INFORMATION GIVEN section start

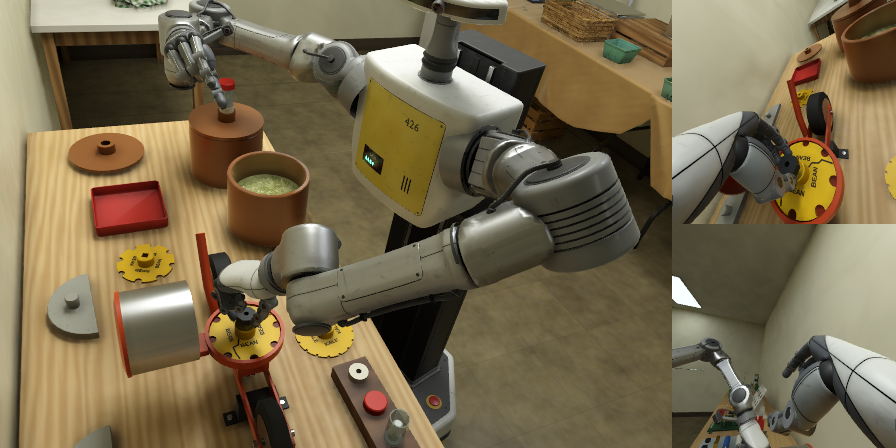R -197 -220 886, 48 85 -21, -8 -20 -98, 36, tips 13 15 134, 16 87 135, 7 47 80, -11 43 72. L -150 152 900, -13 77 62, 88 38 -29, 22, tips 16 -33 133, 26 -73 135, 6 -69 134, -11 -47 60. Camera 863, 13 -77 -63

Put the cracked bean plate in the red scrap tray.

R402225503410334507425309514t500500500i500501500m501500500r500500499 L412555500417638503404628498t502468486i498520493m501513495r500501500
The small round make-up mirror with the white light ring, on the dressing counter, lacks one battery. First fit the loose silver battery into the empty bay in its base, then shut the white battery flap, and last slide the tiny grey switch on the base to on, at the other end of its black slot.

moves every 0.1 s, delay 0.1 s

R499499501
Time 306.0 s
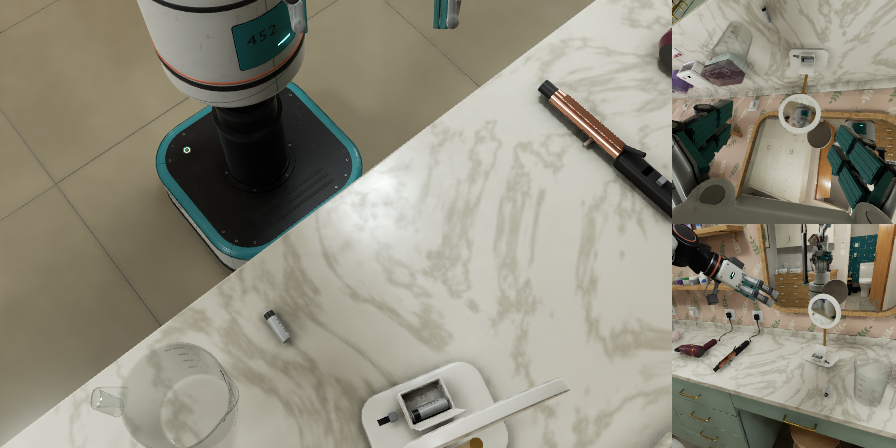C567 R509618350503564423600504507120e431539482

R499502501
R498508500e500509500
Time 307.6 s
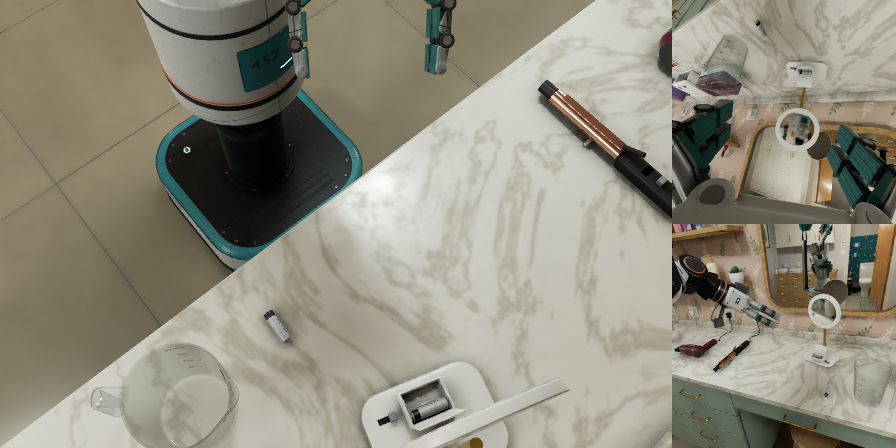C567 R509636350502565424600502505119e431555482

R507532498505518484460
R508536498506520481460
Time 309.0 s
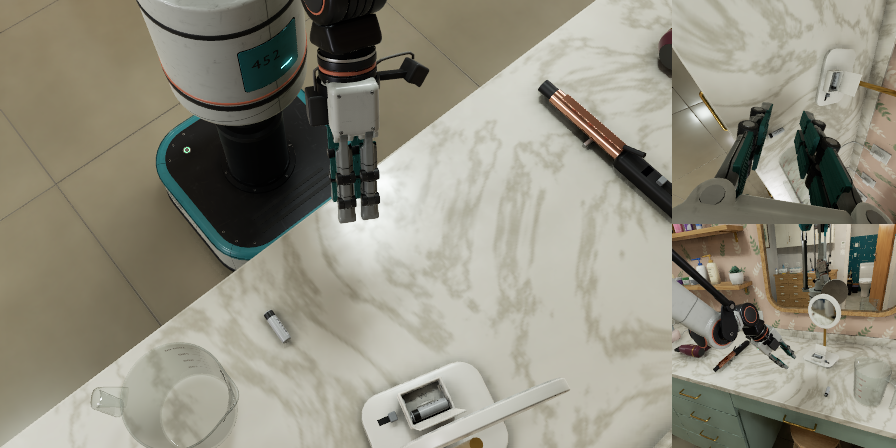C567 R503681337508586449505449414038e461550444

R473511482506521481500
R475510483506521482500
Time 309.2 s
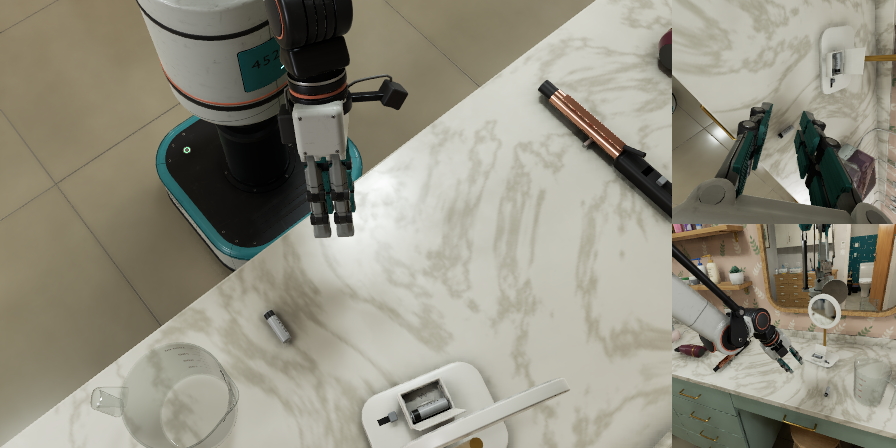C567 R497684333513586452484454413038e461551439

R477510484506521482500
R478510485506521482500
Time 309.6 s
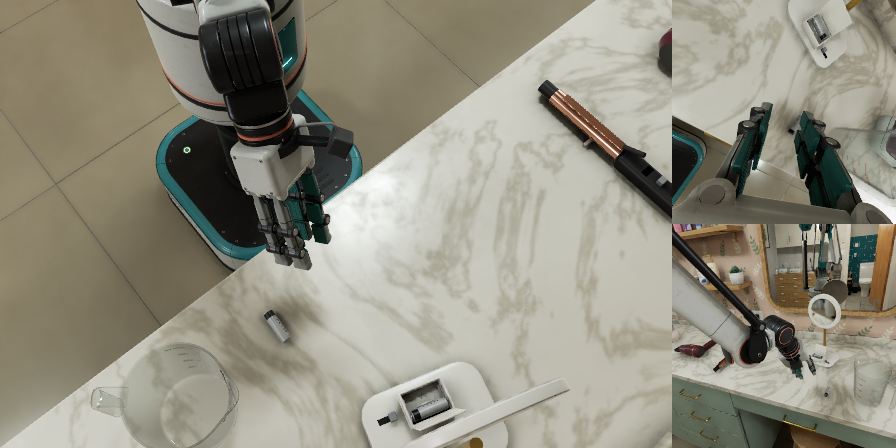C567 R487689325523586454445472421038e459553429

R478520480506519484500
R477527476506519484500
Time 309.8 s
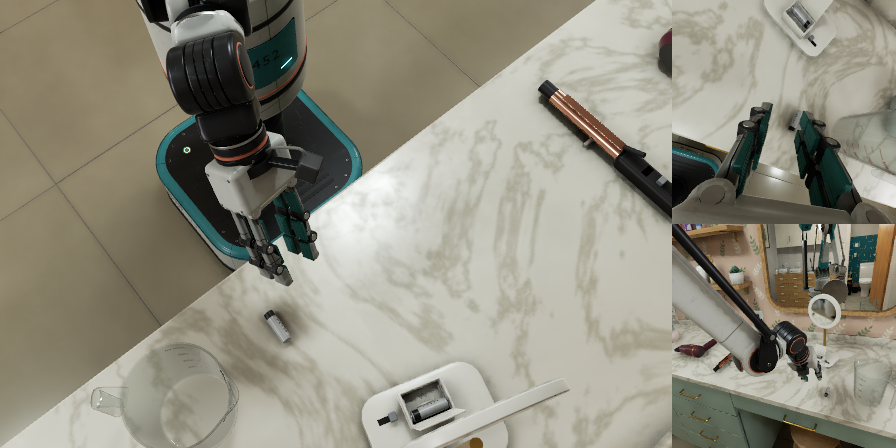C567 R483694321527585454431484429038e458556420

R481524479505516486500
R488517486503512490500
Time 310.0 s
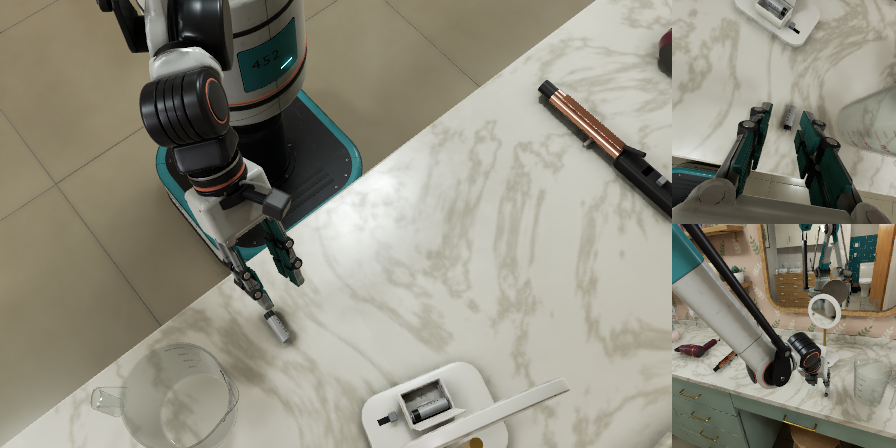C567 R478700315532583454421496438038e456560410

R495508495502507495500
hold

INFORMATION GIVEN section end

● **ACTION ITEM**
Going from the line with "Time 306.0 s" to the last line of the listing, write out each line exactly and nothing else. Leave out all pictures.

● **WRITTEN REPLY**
Time 306.0 s
C567 R509618350503564423600504507120e431539482

R499502501
R498508500e500509500
Time 307.6 s
C567 R509636350502565424600502505119e431555482

R507532498505518484460
R508536498506520481460
Time 309.0 s
C567 R503681337508586449505449414038e461550444

R473511482506521481500
R475510483506521482500
Time 309.2 s
C567 R497684333513586452484454413038e461551439

R477510484506521482500
R478510485506521482500
Time 309.6 s
C567 R487689325523586454445472421038e459553429

R478520480506519484500
R477527476506519484500
Time 309.8 s
C567 R483694321527585454431484429038e458556420

R481524479505516486500
R488517486503512490500
Time 310.0 s
C567 R478700315532583454421496438038e456560410

R495508495502507495500
hold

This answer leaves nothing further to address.